Pero, por supuesto, fue Stirron y no yo quien pasó a ser septarca de Salla. Su coronación fue un gran acontecimiento, ya que, pese a su juventud, sería primer septarca de la provincia. Los otros seis septarcas de Salla vinieron a la capital — únicamente en una ocasión como esa se los encontraba juntos en la misma ciudad —, y por un tiempo todo fue banquetes, estandartes y sonar de trompetas. Stirron estaba en el centro de todas esas cosas, y yo en los márgenes, como correspondía, aunque así terminé sintiéndome más como un mozo de cuadra que como un príncipe. Una vez en el trono, Stirron me ofreció distinciones y tierras y poder, pero en realidad no esperaba que yo aceptara, y no acepté. A menos que un septarca sea un timorato, a sus hermanos menores les conviene no quedarse cerca para ayudarlo a gobernar, ya que no es frecuente que esa ayuda sea bienvenida.
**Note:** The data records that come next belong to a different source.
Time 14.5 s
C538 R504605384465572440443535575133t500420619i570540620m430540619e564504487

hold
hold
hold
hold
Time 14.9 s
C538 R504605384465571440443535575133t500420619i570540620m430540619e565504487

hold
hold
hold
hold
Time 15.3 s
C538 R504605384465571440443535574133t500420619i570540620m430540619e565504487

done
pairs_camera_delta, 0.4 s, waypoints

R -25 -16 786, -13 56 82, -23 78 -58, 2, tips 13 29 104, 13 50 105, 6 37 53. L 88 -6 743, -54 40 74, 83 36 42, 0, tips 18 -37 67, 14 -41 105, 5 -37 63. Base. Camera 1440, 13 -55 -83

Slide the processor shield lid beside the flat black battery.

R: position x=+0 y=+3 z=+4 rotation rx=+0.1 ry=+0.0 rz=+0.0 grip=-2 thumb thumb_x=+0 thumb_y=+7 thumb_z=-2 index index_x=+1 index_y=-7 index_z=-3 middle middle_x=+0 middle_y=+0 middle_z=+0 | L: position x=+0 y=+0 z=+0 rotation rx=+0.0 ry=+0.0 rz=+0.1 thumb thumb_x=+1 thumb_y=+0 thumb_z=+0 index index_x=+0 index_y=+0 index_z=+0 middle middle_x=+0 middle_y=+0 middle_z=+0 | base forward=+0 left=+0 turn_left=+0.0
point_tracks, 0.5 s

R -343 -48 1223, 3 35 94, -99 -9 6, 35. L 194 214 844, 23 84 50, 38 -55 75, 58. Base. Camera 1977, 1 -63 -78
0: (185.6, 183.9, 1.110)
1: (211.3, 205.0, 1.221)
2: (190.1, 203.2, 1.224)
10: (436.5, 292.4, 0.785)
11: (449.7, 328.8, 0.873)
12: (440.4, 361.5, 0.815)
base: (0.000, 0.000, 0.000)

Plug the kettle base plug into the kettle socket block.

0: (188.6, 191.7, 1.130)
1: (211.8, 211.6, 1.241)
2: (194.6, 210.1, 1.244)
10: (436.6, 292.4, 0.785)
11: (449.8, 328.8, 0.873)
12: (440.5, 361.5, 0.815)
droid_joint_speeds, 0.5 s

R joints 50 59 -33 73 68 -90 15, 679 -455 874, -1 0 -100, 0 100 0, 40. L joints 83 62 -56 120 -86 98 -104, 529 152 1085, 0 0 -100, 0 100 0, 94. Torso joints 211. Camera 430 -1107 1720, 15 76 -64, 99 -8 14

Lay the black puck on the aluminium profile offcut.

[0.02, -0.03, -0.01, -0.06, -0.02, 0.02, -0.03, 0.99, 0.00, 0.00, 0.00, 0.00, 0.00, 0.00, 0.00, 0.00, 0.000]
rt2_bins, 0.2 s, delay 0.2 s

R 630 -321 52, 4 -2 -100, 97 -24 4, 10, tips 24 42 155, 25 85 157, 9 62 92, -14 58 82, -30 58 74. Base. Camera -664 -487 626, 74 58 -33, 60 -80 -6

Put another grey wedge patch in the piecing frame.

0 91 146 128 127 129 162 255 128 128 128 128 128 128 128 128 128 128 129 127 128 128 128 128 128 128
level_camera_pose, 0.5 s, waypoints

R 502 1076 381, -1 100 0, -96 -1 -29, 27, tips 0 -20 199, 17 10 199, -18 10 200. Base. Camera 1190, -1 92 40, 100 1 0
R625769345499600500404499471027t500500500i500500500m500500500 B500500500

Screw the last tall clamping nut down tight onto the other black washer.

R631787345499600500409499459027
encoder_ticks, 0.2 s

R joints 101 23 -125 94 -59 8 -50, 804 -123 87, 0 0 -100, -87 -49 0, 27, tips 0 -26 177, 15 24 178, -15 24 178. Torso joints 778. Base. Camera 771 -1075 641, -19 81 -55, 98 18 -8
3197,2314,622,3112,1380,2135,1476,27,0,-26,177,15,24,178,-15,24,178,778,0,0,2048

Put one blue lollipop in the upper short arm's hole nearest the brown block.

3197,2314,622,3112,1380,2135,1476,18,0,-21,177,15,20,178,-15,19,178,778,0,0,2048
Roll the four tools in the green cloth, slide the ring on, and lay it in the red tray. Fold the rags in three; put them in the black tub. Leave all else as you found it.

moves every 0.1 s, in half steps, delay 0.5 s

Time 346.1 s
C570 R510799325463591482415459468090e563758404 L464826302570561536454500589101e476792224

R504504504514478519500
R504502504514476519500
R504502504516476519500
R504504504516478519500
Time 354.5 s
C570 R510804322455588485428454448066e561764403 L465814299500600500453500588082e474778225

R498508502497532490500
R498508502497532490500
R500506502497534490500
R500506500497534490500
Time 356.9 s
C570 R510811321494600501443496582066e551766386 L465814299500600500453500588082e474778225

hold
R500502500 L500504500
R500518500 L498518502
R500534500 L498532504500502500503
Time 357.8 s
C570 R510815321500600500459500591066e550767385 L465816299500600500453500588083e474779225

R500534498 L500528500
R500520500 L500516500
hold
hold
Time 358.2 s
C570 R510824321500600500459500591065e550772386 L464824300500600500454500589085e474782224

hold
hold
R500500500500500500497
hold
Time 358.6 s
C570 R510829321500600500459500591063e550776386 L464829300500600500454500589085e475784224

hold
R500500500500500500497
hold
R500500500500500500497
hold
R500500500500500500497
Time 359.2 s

Yo no había tenido tíos vivos por el lado paterno de mi familia, y no deseaba que los hijos de Stirron pudieran declarar lo mismo; por lo tanto abandoné Salla con rapidez, una vez concluido el período de luto.
Fui a Glin, la tierra de mi madre. Allí, no obstante, las cosas fueron insatisfactorias para mí, y al cabo de unos pocos años me trasladé a la brumosa provincia de Manneran, donde conquisté a mi esposa y engendré a mis hijos y llegué a ser príncipe no sólo de nombre, y viví feliz y vigorosamente hasta que empezó mi tiempo de cambios.